I got into a car and took the page she just had to sign and rushed from North Sydney to Beauty Point where we lived. I cannot remember if Martin Keene came with me and cannot remember if I brought the rest of the contract with me. I believe that the page, which Soo signed, was at the time not affixed to the bulk of the contract.
I remember meeting Soo just as she was getting ready to leave the house with her car keys in her hand. She seemed impatient and angry. We had a conversation to the following effect:
Soo said: "You're lucky to catch me because I was just about to leave to collect the children, can't this wait? I just do not have time for this now, Jonathan."
I said: "No, we need to pre-sell as many units as we can in Ultimo and we have a purchaser who is buying two apartments - so please don't be difficult, just sign and I will get out of your hair".
Soo said: "Fine - now I'm going to be late for the kids, I just hope it was worth it. Next time give me some more warning".
I said: "I'll try but these things are never up to me".
Soo said: "Well that's your problem, don't make it mine".
Soo then signed at the places I pointed out to her and she then jumped into her car and drove off to collect the children from day care in Mosman. I remember that she did not read the document she signed and I do not believe I showed her the remaining bulk of the contract.
I do not remember if Martin Keene was with me when Soo signed the piece of paper. He may have been in the car with me when I drove to the house.
I then got back into the car and returned to the office. I have not seen or spoken to Martin Keene for several years.
I do not remember having any further discussions with Soo about the guarantee prior to the service of a demand in relation to that guarantee in about October 2001.
I do not recall having a discussion at any time with Soo about the commercial viability of this project or any of the commercial matters concerning this project at any time."

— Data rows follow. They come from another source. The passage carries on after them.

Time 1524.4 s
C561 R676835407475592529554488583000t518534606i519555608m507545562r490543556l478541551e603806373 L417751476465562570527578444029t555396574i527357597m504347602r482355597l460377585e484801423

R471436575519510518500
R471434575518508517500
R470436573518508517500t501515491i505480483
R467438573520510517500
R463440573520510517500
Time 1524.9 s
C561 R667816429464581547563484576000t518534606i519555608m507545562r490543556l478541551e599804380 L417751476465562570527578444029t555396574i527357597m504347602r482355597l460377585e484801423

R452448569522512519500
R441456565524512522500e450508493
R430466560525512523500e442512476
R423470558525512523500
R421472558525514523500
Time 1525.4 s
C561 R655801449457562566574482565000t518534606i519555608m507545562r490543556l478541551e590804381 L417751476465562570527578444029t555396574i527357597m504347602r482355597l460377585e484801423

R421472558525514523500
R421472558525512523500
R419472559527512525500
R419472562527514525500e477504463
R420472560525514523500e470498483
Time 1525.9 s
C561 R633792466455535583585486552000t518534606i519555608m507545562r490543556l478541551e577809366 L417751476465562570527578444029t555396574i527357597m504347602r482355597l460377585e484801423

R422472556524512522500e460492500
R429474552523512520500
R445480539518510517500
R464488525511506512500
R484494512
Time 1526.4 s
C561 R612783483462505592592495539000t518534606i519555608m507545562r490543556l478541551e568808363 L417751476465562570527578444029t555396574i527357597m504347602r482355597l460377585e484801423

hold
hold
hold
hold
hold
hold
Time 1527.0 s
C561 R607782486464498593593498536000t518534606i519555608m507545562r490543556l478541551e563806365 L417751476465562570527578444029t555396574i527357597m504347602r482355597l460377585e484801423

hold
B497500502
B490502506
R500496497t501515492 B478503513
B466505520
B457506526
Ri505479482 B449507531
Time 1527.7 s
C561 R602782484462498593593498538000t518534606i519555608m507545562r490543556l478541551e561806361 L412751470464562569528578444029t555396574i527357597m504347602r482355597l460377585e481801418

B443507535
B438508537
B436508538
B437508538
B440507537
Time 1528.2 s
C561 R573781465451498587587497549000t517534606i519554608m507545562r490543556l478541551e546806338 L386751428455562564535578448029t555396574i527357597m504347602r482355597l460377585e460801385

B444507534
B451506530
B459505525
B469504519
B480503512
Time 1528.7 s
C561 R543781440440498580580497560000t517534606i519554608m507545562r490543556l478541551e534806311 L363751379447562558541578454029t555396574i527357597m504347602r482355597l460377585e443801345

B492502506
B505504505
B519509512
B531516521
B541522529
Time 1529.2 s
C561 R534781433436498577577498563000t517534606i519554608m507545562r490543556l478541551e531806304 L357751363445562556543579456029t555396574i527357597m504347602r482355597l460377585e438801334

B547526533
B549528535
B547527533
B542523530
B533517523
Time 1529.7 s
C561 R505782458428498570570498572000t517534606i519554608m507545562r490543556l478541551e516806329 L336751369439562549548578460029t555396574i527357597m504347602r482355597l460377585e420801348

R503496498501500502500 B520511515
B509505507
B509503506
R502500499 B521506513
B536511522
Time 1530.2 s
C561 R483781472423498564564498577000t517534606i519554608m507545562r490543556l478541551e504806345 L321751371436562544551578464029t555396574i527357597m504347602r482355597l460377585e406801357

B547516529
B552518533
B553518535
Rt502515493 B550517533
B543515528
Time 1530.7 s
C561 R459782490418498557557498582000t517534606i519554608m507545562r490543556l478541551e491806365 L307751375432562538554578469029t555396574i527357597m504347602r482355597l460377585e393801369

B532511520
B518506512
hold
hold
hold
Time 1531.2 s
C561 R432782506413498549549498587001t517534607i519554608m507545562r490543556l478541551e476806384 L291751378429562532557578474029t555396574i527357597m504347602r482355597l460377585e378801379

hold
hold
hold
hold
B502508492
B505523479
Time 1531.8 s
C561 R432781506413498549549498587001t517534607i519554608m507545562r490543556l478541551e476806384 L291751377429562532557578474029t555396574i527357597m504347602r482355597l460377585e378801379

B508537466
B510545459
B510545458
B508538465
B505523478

150 I accept that Ms Broster did not have any of the unusual features of the contract, which I have earlier listed in paragraph 137 above, explained to her before she signed. Nor did she know about any of those unusual features through some means other than being provided with an explanation.
151 In Westpac Banking Corporation v Robinson (1993) 30 NSWLR 668 Clarke JA (with whom Handley JA agreed) said, at 688:
"…a duty to disclose would arise only where there existed facts the non disclosure of which would effectively misrepresent material aspects of the transaction which the guarantor was undertaking to guarantee. Thus, in Goodwin , Barwick CJ spoke of the duty to disclose anything which has taken place between the creditor and the debtor "which was not naturally to be expected in the transaction".
The failure to disclose circumstances which would not naturally be expected in the transaction would represent to the guarantor that no such circumstances existed."